🤖 AI Summary
Current text-to-video generation methods suffer from low-quality training data and poor training efficiency, resulting in insufficient visual fidelity, temporal coherence, and text-video alignment. To address these limitations, we introduce CFC-VIDS-1M—a high-quality, large-scale video dataset—and RACCOON, a novel generative model. Our contributions include: (i) the first coarse-to-fine video filtering pipeline for dataset curation; (ii) a semantic enhancement mechanism that jointly aligns visual and linguistic representations; (iii) a spatiotemporal decoupled attention Transformer architecture; and (iv) a four-stage progressive diffusion training paradigm.

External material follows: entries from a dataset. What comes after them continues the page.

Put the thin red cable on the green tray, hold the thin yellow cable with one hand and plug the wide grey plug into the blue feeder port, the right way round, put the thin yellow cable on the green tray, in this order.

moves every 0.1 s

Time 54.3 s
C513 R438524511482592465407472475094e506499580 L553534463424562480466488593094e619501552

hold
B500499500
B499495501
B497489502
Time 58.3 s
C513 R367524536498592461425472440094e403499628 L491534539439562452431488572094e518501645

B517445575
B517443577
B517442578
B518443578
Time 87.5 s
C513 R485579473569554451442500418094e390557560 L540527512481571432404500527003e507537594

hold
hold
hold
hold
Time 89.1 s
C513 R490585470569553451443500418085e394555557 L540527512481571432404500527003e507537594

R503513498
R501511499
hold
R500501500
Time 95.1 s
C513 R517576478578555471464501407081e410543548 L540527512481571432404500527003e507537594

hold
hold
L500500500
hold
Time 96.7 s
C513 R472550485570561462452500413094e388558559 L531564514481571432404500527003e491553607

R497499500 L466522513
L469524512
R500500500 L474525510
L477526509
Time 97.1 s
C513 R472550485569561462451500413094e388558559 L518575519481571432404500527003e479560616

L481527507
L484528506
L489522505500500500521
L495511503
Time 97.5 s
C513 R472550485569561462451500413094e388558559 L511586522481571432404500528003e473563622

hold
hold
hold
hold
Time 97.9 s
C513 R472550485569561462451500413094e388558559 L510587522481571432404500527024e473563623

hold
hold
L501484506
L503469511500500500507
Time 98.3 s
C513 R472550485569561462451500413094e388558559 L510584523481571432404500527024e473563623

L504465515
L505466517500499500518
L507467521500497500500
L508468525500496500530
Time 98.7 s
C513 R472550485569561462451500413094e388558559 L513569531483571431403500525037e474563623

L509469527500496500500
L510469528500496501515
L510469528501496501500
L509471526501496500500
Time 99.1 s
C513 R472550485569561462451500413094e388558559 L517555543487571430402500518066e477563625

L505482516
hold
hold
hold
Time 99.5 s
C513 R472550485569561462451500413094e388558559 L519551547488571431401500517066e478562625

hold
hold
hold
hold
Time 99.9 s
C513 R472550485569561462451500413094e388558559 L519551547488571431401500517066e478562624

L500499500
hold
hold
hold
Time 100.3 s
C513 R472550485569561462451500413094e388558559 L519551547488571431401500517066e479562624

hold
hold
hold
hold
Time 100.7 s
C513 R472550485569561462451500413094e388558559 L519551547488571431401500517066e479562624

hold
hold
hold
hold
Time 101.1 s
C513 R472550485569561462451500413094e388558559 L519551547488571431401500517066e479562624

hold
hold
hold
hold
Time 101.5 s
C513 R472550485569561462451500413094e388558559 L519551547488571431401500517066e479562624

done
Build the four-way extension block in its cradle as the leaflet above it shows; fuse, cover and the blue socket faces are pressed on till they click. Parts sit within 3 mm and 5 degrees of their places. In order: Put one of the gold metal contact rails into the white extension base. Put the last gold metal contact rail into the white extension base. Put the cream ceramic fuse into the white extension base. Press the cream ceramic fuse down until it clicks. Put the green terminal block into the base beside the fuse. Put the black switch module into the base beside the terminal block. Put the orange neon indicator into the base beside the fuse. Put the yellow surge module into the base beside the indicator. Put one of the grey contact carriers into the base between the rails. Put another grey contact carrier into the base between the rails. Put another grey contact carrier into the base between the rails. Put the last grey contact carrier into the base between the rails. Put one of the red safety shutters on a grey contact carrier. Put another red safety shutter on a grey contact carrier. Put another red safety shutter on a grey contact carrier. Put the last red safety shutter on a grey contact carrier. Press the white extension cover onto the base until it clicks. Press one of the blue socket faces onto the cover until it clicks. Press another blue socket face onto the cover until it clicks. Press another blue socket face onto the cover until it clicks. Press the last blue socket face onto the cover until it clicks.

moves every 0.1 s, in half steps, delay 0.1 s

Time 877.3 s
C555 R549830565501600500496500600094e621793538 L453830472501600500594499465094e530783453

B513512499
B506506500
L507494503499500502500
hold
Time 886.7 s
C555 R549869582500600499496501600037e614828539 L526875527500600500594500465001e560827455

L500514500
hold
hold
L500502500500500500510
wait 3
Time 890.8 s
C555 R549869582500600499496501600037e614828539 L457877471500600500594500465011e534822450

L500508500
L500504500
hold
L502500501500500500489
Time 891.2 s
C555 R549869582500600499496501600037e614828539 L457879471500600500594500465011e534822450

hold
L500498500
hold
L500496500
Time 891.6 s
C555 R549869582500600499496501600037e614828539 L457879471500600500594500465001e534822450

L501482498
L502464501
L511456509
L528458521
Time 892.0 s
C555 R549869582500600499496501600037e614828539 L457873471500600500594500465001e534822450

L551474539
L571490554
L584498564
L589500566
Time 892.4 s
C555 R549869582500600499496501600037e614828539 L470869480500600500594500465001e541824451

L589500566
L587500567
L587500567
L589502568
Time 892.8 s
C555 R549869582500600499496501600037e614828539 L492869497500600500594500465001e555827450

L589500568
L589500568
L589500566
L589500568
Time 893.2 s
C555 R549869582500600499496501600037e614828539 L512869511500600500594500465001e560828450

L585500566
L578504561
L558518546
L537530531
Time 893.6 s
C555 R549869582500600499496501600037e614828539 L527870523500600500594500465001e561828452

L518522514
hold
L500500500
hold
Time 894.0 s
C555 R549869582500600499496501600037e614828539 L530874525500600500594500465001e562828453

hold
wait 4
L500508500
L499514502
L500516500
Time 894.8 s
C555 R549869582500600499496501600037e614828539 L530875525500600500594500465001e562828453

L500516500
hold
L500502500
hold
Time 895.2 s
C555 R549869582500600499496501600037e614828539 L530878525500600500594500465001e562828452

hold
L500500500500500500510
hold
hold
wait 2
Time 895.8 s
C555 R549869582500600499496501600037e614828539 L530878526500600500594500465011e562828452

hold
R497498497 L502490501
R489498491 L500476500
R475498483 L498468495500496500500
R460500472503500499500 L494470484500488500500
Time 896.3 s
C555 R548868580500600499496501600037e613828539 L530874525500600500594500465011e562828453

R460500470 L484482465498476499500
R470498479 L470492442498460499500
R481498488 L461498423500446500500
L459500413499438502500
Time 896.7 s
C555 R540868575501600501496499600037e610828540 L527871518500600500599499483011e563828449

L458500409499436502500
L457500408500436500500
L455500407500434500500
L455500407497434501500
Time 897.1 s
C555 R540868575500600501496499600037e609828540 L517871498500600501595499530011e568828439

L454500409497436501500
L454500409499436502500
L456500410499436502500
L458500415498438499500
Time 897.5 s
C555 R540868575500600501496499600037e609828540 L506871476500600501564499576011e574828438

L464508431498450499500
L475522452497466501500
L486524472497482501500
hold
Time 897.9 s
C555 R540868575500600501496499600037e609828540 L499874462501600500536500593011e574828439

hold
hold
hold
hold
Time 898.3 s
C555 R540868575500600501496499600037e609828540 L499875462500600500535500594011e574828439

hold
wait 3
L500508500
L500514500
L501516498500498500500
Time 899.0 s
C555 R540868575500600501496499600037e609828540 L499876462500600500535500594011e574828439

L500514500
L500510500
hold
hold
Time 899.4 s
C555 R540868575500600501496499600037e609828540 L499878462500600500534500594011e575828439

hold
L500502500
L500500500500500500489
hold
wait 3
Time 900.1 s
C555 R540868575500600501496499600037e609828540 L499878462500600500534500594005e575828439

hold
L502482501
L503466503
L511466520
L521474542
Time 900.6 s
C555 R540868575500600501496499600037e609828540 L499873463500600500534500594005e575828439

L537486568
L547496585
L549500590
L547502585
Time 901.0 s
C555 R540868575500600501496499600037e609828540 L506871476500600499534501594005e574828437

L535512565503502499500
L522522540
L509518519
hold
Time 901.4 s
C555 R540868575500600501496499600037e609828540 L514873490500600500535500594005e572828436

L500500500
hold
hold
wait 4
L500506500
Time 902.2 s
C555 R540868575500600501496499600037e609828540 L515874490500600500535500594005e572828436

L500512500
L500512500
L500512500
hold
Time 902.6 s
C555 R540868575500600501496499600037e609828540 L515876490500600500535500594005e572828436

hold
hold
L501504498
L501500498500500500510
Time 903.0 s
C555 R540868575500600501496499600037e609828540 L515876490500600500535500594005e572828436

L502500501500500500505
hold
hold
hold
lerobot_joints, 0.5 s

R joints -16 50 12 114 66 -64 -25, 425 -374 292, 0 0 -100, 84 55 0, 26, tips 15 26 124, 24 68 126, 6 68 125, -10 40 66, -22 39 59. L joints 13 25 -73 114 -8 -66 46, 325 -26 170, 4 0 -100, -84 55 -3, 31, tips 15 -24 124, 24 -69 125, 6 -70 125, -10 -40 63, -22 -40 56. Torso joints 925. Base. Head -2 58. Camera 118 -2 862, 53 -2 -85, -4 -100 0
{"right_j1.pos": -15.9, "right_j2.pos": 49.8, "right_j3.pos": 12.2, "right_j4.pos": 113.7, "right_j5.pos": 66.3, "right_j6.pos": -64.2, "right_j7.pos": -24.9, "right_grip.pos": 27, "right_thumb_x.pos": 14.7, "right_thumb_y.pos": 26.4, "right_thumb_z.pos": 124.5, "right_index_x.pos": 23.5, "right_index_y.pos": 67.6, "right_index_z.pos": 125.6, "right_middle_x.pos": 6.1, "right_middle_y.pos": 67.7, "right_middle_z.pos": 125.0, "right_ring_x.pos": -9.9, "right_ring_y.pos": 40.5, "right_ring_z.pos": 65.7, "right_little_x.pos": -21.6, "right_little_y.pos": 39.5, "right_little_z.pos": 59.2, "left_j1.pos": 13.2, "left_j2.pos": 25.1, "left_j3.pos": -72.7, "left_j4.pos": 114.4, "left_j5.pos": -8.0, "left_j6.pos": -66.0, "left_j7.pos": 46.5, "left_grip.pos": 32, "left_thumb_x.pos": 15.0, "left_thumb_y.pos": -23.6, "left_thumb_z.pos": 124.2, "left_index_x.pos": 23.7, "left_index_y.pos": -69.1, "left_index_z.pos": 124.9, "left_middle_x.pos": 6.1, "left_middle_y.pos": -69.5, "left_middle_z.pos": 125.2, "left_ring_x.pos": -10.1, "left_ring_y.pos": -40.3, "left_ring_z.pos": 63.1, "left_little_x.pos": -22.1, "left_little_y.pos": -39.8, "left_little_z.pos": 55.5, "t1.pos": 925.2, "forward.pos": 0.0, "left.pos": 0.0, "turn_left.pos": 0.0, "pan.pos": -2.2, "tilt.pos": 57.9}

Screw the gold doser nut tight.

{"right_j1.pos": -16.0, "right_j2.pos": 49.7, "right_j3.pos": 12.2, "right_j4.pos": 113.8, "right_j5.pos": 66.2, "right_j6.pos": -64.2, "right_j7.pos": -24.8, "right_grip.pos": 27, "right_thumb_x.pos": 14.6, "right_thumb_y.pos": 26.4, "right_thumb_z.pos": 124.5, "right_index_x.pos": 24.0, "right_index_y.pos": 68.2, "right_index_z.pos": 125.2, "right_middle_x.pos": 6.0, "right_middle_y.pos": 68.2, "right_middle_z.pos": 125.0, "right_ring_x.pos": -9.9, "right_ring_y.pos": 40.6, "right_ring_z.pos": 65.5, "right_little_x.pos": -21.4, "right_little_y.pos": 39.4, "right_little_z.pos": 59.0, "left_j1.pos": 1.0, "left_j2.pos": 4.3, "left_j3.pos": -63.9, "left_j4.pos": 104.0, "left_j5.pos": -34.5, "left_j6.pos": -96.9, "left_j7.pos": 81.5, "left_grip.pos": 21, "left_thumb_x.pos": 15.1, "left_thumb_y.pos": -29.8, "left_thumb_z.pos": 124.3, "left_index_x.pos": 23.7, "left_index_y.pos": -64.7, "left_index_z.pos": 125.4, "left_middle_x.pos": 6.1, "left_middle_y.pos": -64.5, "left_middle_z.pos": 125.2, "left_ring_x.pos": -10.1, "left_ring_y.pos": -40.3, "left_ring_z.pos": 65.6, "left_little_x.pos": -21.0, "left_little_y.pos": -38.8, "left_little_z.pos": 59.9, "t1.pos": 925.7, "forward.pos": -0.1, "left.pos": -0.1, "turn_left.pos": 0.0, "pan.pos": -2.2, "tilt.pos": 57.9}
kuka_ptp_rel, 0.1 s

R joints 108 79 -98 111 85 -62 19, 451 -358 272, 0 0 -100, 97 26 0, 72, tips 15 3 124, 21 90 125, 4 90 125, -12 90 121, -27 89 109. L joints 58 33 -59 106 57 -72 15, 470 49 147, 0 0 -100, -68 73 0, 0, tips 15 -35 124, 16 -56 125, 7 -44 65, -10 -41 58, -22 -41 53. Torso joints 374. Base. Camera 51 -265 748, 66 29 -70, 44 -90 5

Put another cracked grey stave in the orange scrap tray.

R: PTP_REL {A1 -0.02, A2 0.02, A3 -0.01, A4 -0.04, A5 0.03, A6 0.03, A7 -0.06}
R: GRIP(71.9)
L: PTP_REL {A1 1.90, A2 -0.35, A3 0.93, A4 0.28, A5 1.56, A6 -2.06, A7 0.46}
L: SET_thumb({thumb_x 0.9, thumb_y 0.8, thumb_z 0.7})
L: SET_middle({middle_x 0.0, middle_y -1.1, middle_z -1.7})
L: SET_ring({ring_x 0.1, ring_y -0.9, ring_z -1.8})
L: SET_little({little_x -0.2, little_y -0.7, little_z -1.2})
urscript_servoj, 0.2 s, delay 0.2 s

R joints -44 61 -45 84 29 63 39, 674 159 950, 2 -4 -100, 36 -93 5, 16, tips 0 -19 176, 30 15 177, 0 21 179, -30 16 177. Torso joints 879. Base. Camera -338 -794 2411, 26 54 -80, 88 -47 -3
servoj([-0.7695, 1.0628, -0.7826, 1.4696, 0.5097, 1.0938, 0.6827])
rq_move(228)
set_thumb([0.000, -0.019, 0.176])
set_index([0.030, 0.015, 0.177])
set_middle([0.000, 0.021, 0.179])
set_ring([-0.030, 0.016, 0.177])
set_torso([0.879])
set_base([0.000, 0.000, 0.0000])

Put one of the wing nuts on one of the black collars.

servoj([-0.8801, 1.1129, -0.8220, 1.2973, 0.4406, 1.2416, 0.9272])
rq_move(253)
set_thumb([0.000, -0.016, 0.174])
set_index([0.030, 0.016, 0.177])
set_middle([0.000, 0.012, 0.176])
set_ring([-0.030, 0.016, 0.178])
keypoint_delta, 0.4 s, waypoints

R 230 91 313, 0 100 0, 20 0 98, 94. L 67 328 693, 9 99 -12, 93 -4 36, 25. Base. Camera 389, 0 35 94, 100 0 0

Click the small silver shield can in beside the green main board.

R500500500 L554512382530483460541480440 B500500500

Extensive experiments demonstrate that RACCOON achieves state-of-the-art performance in video quality, dynamic coherence, and text-video alignment—while maintaining computational efficiency—across multiple benchmarks. To foster reproducibility and community advancement, we fully open-source the dataset, code, and pre-trained models.
📝 Abstract
Text-to-video generation has demonstrated promising progress with the advent of diffusion models, yet existing approaches are limited by dataset quality and computational resources. To address these limitations, this paper presents a comprehensive approach that advances both data curation and model design. We introduce CFC-VIDS-1M, a high-quality video dataset constructed through a systematic coarse-to-fine curation pipeline. The pipeline first evaluates video quality across multiple dimensions, followed by a fine-grained stage that leverages vision-language models to enhance text-video alignment and semantic richness. Building upon the curated dataset's emphasis on visual quality and temporal coherence, we develop RACCOON, a transformer-based architecture with decoupled spatial-temporal attention mechanisms. The model is trained through a progressive four-stage strategy designed to efficiently handle the complexities of video generation. Extensive experiments demonstrate that our integrated approach of high-quality data curation and efficient training strategy generates visually appealing and temporally coherent videos while maintaining computational efficiency. We will release our dataset, code, and models.